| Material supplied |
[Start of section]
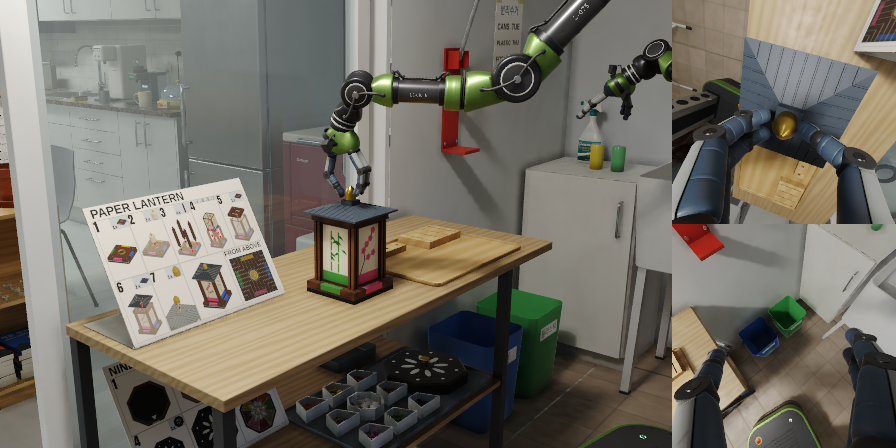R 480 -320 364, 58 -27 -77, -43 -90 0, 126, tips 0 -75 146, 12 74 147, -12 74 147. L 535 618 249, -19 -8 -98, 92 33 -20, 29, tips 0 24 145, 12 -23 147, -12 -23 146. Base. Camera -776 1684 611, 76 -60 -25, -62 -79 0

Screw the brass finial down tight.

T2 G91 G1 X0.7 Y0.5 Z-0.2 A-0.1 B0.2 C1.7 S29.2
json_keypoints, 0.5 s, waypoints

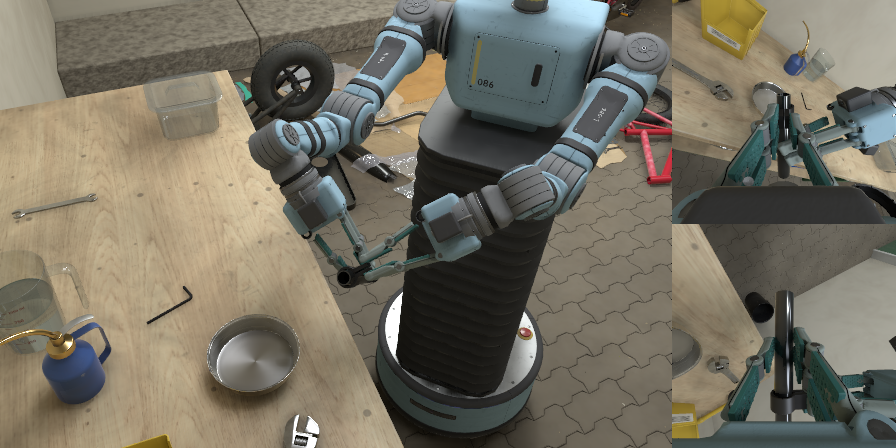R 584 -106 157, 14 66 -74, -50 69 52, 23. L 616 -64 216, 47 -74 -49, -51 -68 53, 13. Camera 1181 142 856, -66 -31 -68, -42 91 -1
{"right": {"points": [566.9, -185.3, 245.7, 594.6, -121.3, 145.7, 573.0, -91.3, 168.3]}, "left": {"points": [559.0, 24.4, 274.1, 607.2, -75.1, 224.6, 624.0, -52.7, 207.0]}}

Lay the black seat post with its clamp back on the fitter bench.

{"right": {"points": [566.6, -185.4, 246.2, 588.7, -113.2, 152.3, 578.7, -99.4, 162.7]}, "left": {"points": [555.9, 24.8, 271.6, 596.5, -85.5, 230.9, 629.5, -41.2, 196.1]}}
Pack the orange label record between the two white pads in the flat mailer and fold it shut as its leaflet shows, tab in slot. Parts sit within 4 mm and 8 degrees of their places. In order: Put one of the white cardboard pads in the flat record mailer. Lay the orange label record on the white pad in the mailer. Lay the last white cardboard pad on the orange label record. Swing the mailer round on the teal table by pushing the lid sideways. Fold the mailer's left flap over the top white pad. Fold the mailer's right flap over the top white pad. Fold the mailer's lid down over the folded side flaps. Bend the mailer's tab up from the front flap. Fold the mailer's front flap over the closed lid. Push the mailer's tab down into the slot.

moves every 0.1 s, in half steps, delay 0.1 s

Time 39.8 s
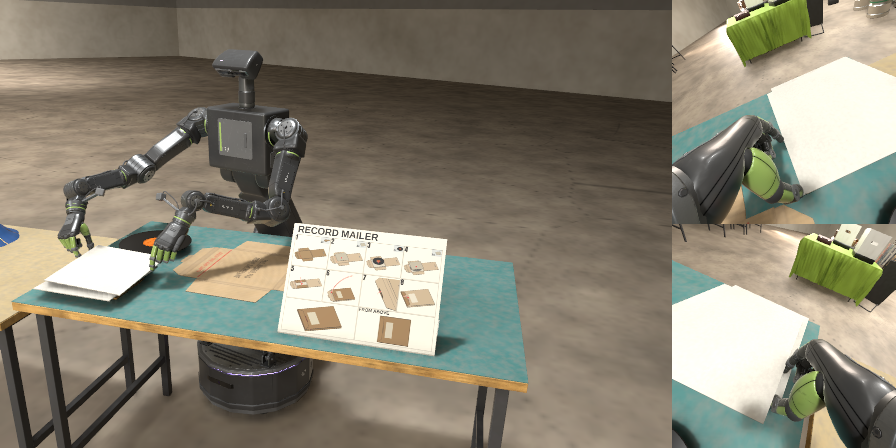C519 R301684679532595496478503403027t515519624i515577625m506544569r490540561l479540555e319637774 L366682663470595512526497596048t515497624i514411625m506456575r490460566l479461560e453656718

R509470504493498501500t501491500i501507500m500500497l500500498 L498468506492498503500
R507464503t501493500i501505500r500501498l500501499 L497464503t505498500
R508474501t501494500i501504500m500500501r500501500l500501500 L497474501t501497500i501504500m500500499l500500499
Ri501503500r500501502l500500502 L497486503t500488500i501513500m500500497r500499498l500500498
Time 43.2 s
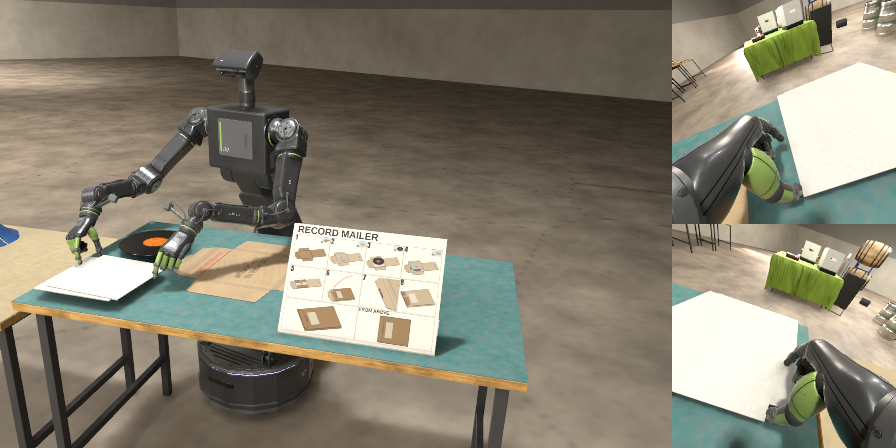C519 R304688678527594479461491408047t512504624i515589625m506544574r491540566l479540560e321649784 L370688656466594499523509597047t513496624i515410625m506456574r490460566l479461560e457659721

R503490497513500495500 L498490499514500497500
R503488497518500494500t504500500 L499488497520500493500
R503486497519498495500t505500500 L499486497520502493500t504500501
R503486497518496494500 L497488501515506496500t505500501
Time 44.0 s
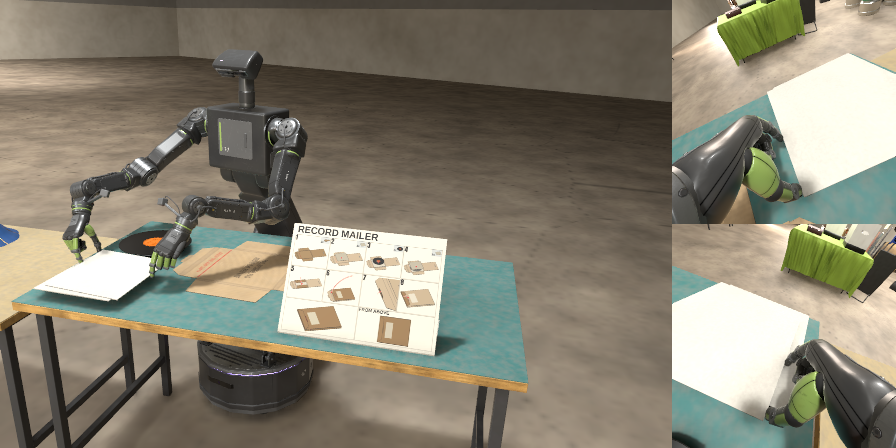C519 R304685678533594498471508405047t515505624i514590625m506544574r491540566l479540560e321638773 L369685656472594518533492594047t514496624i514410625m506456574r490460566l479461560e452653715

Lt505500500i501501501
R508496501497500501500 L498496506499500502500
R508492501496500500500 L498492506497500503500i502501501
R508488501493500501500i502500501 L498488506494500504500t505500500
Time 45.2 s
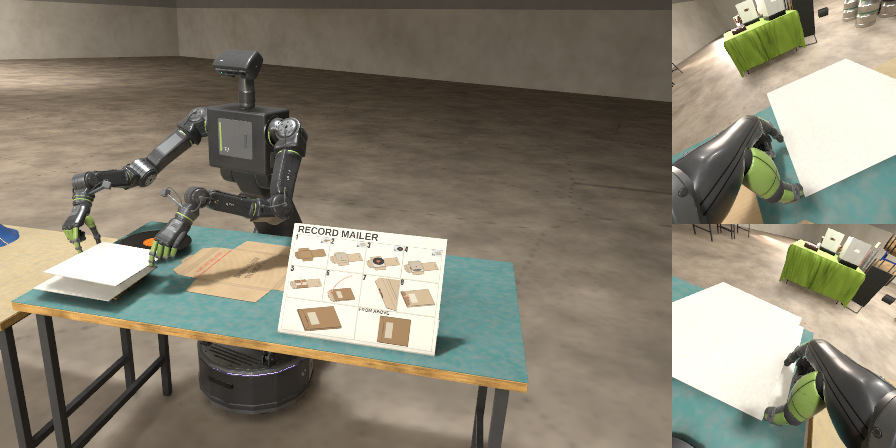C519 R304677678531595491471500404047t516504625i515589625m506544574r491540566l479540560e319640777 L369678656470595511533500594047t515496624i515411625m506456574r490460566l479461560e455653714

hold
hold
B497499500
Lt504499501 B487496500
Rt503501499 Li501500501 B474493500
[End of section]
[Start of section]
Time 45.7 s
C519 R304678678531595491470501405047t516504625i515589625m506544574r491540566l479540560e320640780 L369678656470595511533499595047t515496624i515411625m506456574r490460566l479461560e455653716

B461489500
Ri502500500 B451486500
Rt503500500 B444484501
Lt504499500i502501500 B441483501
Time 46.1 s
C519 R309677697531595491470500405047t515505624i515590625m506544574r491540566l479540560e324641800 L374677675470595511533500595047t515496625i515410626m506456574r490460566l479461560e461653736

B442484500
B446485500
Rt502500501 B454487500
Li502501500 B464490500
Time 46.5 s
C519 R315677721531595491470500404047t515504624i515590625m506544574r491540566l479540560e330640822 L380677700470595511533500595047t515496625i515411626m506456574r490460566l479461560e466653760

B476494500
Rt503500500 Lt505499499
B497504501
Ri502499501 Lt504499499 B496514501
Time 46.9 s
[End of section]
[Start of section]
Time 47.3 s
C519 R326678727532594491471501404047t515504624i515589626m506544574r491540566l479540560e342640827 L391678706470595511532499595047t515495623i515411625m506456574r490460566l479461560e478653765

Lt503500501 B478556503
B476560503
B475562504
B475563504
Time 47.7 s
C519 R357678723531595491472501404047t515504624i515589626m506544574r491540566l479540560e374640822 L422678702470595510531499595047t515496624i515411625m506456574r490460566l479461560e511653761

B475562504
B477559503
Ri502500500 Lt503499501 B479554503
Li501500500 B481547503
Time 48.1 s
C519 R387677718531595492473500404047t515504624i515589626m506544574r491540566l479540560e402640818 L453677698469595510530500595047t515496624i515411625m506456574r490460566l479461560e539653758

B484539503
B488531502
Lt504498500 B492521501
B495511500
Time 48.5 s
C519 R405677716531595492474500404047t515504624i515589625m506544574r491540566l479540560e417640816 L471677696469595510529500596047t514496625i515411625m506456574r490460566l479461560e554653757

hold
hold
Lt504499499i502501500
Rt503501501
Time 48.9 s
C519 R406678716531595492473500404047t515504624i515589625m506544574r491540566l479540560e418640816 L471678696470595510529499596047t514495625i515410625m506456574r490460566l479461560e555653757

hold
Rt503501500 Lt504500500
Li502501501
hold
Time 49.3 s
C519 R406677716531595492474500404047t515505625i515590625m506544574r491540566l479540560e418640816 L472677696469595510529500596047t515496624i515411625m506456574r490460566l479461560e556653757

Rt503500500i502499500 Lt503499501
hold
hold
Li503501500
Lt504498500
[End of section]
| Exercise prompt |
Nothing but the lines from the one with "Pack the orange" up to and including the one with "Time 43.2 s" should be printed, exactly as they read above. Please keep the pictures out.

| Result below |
Pack the orange label record between the two white pads in the flat mailer and fold it shut as its leaflet shows, tab in slot. Parts sit within 4 mm and 8 degrees of their places. In order: Put one of the white cardboard pads in the flat record mailer. Lay the orange label record on the white pad in the mailer. Lay the last white cardboard pad on the orange label record. Swing the mailer round on the teal table by pushing the lid sideways. Fold the mailer's left flap over the top white pad. Fold the mailer's right flap over the top white pad. Fold the mailer's lid down over the folded side flaps. Bend the mailer's tab up from the front flap. Fold the mailer's front flap over the closed lid. Push the mailer's tab down into the slot.

moves every 0.1 s, in half steps, delay 0.1 s

Time 39.8 s
C519 R301684679532595496478503403027t515519624i515577625m506544569r490540561l479540555e319637774 L366682663470595512526497596048t515497624i514411625m506456575r490460566l479461560e453656718

R509470504493498501500t501491500i501507500m500500497l500500498 L498468506492498503500
R507464503t501493500i501505500r500501498l500501499 L497464503t505498500
R508474501t501494500i501504500m500500501r500501500l500501500 L497474501t501497500i501504500m500500499l500500499
Ri501503500r500501502l500500502 L497486503t500488500i501513500m500500497r500499498l500500498
Time 43.2 s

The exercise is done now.